5.1.1 DHA effect on apoptosis levels

To establish the role of DHA as a neuro-protector, apoptosis marker levels were

tested in DHA-treated neuronal cells using Western blotting (Figure 1.14 & Figure

1.15). When treated with 20 μg/ml DHA for 48 hours, M17 cells demonstrated a

marked reduction in caspase-3 protein levels compared to untreated cells (Figure

1.14). Densitometry analysis revealed a significant decrease in caspase-3 protein

levels (66%) with the DHA treatment, when compared with untreated cells. In

contrast, Bcl2 levels were upregulated following DHA treatment (Figure 1.15). Bcl2

is known to promote cell survival by inhibiting apoptotic death and by regulating

programmed cell death (Miyashita et al., 1994; Oltvai et al., 1993; Reed, 1994).
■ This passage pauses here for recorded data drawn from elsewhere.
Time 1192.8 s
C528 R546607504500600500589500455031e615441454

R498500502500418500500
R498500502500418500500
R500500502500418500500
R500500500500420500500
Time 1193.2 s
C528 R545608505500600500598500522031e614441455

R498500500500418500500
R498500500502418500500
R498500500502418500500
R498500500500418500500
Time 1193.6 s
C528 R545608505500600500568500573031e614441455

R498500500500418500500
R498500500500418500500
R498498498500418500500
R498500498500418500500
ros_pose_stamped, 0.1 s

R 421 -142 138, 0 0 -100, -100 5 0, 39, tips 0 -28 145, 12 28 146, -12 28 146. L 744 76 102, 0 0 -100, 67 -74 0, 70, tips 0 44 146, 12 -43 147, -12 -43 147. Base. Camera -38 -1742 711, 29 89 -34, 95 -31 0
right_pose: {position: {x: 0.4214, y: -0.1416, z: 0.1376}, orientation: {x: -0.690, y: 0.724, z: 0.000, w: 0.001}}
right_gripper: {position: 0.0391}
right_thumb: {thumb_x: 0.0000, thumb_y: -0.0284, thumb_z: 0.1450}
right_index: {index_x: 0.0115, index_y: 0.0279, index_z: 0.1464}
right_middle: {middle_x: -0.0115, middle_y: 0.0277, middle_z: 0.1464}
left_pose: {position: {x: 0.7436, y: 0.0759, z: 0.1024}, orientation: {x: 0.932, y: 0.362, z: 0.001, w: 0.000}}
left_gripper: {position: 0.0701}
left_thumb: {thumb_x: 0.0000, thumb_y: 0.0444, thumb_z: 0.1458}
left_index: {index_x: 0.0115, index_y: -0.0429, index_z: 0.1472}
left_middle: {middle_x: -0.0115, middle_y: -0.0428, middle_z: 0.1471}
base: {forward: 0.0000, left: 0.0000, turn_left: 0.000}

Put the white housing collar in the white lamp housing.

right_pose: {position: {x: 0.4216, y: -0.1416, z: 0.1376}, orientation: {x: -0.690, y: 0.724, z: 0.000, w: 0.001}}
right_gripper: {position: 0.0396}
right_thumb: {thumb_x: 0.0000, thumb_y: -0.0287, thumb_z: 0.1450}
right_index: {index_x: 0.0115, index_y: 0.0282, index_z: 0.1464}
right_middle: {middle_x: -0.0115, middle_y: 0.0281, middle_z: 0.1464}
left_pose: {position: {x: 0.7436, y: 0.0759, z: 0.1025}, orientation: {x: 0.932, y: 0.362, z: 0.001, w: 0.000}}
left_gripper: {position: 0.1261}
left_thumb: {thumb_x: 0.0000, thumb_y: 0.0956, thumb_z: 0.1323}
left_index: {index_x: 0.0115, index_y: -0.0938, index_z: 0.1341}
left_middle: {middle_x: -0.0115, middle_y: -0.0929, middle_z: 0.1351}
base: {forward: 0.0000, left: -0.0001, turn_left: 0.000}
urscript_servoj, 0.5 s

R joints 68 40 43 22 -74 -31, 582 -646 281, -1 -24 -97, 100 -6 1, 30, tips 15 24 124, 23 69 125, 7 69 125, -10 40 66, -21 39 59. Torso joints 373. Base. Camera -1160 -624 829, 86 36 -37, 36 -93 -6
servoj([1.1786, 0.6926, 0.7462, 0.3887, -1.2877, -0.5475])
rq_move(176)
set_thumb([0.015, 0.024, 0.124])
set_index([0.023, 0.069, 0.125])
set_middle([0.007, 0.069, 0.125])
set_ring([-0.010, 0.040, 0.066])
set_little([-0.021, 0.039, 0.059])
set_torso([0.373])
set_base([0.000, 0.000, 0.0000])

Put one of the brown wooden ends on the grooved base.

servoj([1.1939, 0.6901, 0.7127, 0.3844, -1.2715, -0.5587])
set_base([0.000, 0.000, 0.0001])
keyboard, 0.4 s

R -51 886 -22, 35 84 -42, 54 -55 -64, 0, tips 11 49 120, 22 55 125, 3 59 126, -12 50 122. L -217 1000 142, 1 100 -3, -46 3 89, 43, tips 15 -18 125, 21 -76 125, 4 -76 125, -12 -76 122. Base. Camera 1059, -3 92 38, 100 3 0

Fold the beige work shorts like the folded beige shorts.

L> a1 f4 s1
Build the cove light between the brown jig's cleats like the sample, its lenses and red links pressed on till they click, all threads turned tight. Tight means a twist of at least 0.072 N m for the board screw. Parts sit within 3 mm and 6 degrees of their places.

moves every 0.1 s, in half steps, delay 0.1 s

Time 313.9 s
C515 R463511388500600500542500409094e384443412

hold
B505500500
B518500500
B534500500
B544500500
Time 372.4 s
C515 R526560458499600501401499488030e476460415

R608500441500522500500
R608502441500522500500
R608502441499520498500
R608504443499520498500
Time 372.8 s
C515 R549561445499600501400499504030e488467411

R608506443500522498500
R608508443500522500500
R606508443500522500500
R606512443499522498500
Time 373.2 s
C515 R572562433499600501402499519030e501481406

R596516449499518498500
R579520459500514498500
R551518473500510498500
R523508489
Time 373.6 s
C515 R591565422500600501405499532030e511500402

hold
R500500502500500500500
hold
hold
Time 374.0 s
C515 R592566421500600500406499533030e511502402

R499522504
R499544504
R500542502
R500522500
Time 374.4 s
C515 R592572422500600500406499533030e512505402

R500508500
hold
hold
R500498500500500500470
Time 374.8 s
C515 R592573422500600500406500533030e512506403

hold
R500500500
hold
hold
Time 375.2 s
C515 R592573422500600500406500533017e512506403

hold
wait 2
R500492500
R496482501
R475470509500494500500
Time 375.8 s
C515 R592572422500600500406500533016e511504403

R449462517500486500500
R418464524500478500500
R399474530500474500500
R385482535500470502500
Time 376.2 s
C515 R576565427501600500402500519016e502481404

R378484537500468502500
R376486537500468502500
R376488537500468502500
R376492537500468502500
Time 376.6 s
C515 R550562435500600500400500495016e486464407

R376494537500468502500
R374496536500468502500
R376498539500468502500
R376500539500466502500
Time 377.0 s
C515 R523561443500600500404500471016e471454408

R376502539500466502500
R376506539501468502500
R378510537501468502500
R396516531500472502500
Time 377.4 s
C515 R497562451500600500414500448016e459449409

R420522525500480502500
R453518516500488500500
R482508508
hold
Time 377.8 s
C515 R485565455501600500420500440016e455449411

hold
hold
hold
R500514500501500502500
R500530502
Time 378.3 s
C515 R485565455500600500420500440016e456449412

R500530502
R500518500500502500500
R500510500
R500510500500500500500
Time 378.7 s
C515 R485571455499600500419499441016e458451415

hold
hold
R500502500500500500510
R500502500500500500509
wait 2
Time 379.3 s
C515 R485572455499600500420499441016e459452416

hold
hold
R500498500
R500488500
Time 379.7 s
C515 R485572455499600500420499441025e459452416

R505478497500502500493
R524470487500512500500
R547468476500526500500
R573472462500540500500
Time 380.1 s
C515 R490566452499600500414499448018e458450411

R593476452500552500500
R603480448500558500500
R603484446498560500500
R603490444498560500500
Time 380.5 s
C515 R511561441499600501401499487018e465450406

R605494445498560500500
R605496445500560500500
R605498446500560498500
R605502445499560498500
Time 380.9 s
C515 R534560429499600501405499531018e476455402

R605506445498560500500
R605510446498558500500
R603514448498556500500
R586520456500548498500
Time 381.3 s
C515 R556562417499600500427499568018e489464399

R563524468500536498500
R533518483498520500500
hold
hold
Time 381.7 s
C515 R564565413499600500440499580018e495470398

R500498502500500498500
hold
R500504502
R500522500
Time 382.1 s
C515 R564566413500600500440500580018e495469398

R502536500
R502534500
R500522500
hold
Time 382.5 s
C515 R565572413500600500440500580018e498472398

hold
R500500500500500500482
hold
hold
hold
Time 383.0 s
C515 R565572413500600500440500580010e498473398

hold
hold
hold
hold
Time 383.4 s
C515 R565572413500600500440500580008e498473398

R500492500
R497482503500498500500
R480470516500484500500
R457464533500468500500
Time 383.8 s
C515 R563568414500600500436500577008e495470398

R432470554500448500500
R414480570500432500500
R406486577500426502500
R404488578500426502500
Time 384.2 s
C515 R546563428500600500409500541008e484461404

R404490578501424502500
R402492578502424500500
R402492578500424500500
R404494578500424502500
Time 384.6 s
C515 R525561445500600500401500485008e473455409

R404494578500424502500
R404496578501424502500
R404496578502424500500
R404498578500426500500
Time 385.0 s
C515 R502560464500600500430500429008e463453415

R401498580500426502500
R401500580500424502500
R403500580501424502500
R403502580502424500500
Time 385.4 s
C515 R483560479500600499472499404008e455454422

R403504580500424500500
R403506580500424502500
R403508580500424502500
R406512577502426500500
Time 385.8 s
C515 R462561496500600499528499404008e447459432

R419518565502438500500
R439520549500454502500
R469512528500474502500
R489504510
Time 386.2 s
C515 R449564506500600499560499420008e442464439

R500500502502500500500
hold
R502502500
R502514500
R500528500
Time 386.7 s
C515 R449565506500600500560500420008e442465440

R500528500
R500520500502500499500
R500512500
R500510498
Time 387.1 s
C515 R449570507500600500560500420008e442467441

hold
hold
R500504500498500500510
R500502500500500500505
Caspase-3 on the other hand is a well-known end stage marker of apoptosis (Gown

and Willingham, 2002; Jeruc et al., 2006). Therefore, the findings of this study

corroborate published literature, where DHA has been reported as a regulator for

apoptosis.

5.1.2 DHA and zinc transporter levels

When tested for zinc transporter expression levels following the DHA treatment,

ZnT3 expression exhibited a significant downregulation at both the mRNA (Figure 2.6)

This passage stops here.